What if Tenochtitlán, the island city at the heart of the Aztec empire, had never been sacked by European conquerors? In the alternate timeline of Aztech Forgotten Gods, we get to see what that might have looked like: a thriving, technologically advanced metropolis that blends Mesoamerican-inspired design with a Tron-like aesthetic. Described by Mexico-based developer Lienzo as a “cyber-stone action-adventure,” Aztech’s memorable setting can be delightful to explore — that is, when the wonky camera and frustrating boss fights aren’t getting in the way.

Aztech Forgotten Gods is a fairly linear, eight-hour adventure about Achtli, a young woman so haunted by her past that she can’t move forward in life. After uncovering an ancient artifact — a giant stone arm that replaces her prosthetic one — that allows her to soar high above the city streets, Achtli finds herself facing off against a number of newly awakened ancient gods that threaten to destroy Tenochtitlán and all of its inhabitants. The story works well enough but Achtli is underserved by the fact that the dialogue is text-only and often accompanied by repeating animations that show characters moving their lips and bodies in the same way over and over again. Even so, I became fond of the defiant Achtli, her ride-or-die best friend Tepo, and her supportive mother Nantsin thanks to their snappy writing and the enjoyable story.

Flying from one edge of the city to the other felt amazing once I got used to it. Launching Achtli into the air, soaring around in every direction, and using speed boosts from strategically placed floating rings feels natural and fluid (though it’s a little weird that there are so many of them when Achtli is the only person who can fly). You’ll spend most of your time in the air, though a depleting energy bar sometimes requires you to be thoughtful about when and where you land, particularly when trying to take down a rampaging stone giant. Few games have made flying feel so intuitive, and this system sets Aztech apart from other action-adventure games that take place largely on solid land.

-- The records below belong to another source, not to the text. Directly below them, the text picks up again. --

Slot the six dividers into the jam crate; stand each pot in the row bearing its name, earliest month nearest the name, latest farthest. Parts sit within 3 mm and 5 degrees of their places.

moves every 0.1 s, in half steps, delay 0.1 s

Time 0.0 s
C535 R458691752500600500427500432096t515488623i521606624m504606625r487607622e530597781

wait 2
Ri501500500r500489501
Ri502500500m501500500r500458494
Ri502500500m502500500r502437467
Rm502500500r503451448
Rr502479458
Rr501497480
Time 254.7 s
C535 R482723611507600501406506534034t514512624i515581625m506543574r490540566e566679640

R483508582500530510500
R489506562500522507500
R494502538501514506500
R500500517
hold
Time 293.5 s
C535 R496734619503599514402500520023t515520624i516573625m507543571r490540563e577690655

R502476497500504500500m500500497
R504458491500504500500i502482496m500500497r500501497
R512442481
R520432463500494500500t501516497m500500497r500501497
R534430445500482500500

Flight sets Aztech apart from other action-adventure games.

That said, despite being large and full of structures, the city often feels empty — hardly the bustling metropolis and global superpower it’s supposed to be. There aren’t many inhabitants, and the NPCs that do meander around don’t have much to say. There are a few off-the-beaten-path spots where you can engage in combat or race challenges or discover missing memories to find, at least.

Unfortunately, Aztech’s combat isn’t nearly as enjoyable as its exploration. For the most part, fighting both the smaller enemies that pop up throughout Tenochtitlán and the oversized stony gods is an exercise in button-mashing. Achtli does have a few special moves — a powered-up super-punch, shooting energy-based projectiles, a downward strike — but it’s rarely worth it to use this entire skillset because doing so requires precise placement and timing in boss battles that are largely chaotic. Instead, it was much more effective to spam basic attacks unless otherwise required and fly away to recover when Achtli’s health bar got too low.

Boss battles can feel like more of a chore than a challenge.

Speaking of those boss battles, that’s where you’ll do the bulk of the fighting, and they can feel like more of a chore than a challenge. These hulking masses of stone and mythology typically require several steps to defeat, but the objectives of each phase are often unclear and the bosses don’t react visibly to your attacks. There were times when I couldn’t tell if I was doing any damage outside of watching the health bar at the top of the screen, and all I felt after each giant battle was a sense of relief that it was over, not satisfaction.

Still, the most challenging foe you’ll face in Aztech isn’t one of the titular forgotten gods — it’s the camera. Though you’re technically in control of its movement, it sometimes feels like it has a mind of its own, especially when you’re getting knocked around. Rogue camera angles can remove Achtli from view entirely, which isn’t an ideal way to play a third-person action game. The camera might also switch angles depending on where she lands, messing up the fluidity of the otherwise-delightful mobility. This is a big reason why the boss fights can be frustrating; it’s not fun taking the time to set up an attack, only to have it thwarted when the camera switches around seemingly at random.

Aztech Forgotten Gods certainly isn’t a display of high-end graphical tech, but what it lacks in polish – such as the frequent clipping issues we see in Achtli’s hair and apparel – it makes up for in style. The Mesoamerican inspiration shines through in the customizable outfits and hairstyles, character design, and the sprawling city itself. The small but memorable cast of characters would definitely stand out in a crowd, and the dialogue sprinkles in bits of Nahuatl language that helps bring this futuristic version of Tenochtitlán to life. It feels like this vision of an alternate-history Aztec empire was crafted with care and consideration, which went a long way towards making me willing to overlook the more frustrating parts.